I'm trying to better understand simulation based proofs in the UC model - but the guidelines to construct a simulator confuse me. To my understanding, the simulator is activated in two ways:

  1. Outbound: S simulates the real world adv. A and as such, it intercepts all its messages and sends them to the ideal functionality.

  2. Inbound: The ideal functionality F leaks some information (depending on the protocol) when an honest node interacts with F.

Assuming the above is true (please correct me if I'm wrong or if it's incomplete), what does the simulator try to do? Does it run the real world protocol somehow? Does it alter the output when called in #1 or #2 such that it matches the real world execution, and then sends it back to the env.?


1 Answer 1


In general, the role of the simulator in simulation-based proofs is to show that the real protocol behaves like some idealized one. Actually, simulation goes back to the original definition of semantic security for encryption and is also the way zero knowledge is defined. In these settings, the aim of the simulator is to show that nothing is revealed (in encryption, nothing beyond the length of the plaintext; in zero knowledge, nothing beyond the validity of the claim). For concreteness, consider zero knowledge for a moment. In this setting, we construct a simulator who outputs a view of the verifier that is indistinguishable from its view in a real proof execution. Now, if the verifier can learn something from the proof itself, then we can run it also on the view generated by the simulator (or it itself can run the simulator on itself) and it will learn the same thing (up to computational indistinguishability). However, the simulator does not know the witness and it only knows the public statement being proved. Thus, this proves that the only thing that the verifier can learn is what can be learned from the public statement and a single bit that the statement is in the language.

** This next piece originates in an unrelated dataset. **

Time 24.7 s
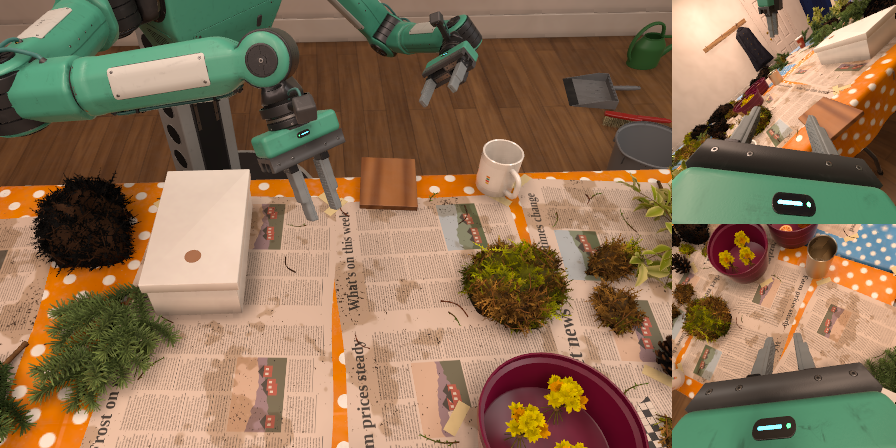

When we consider the more general setting of secure computation, the adversary is allowed to learn the inputs and outputs of all corrupted parties. Thus, the role of the simulator here is to simulate the view of all corrupted parties, given their inputs and outputs. The problem that arises first is that the corrupted parties may change their inputs and so this is not something which is well defined. Thus, we consider an IDEAL MODEL with a trusted third party who receives the parties inputs and provides their outputs. The simulator works in this ideal model, and the requirement is that the output distribution of the honest parties and the simulator in an ideal execution is computationally indistinguishable from the output of the honest parties and adversary in a real execution. Once again, this shows that anything that a real adversary can do, can also be achieved in the ideal model. However, trivially, the only thing the simulator can do in the ideal model is to chose the corrupted parties' inputs. Observe that the simulator (who we also call an ideal-model adversary) actually has two types of interaction:

  1. The simulator externally interacts with the trusted party, sending it the corrupted parties' inputs and receiving back their outputs. This is real interaction with an external party.
  2. The simulator internally interacts with the real adversary and generates a view that is indistinguishable from its view in a real execution. This is not required by definition per se, but is really the only way to work. Note also that this is not real interaction, but the simulator runs the real adversary internally. It is necessary to do this in order to make sure that the output distribution is like in a real execution. Thus, the inputs used by the corrupted parties are effectively extracted by the simulator, and other events (like if a corrupted party aborts) are also detected. In the standard definition of secure computation, the simulator runs the adversary internally and so it can rewind it and do other tricks. The input extraction is necessary since the simulator needs to send the corrupted parties' inputs to the ideal trusted party (as in the previous item). Thus, it needs to be able to extract the effective input used by the real adversary. This shows that protocols that are secure under this definition have the property that all inputs are fully defined!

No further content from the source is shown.